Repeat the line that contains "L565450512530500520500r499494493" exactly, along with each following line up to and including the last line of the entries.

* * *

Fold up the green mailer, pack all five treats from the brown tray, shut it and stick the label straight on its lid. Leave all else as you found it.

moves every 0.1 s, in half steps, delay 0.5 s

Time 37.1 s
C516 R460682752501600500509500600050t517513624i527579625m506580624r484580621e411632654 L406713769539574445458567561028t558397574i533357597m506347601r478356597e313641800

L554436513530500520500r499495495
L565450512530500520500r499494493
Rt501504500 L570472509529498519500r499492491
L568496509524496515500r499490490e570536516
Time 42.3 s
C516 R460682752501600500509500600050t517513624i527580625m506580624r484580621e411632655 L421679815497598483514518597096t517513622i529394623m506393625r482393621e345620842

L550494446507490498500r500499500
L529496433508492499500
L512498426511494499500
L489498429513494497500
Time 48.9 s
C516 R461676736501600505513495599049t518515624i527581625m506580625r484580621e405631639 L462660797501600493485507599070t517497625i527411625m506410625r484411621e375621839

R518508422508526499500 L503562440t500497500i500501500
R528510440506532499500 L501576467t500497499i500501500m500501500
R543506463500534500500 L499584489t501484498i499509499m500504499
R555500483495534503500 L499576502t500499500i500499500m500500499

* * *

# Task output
L565450512530500520500r499494493
Rt501504500 L570472509529498519500r499492491
L568496509524496515500r499490490e570536516
Time 42.3 s
C516 R460682752501600500509500600050t517513624i527580625m506580624r484580621e411632655 L421679815497598483514518597096t517513622i529394623m506393625r482393621e345620842

L550494446507490498500r500499500
L529496433508492499500
L512498426511494499500
L489498429513494497500
Time 48.9 s
C516 R461676736501600505513495599049t518515624i527581625m506580625r484580621e405631639 L462660797501600493485507599070t517497625i527411625m506410625r484411621e375621839

R518508422508526499500 L503562440t500497500i500501500
R528510440506532499500 L501576467t500497499i500501500m500501500
R543506463500534500500 L499584489t501484498i499509499m500504499
R555500483495534503500 L499576502t500499500i500499500m500500499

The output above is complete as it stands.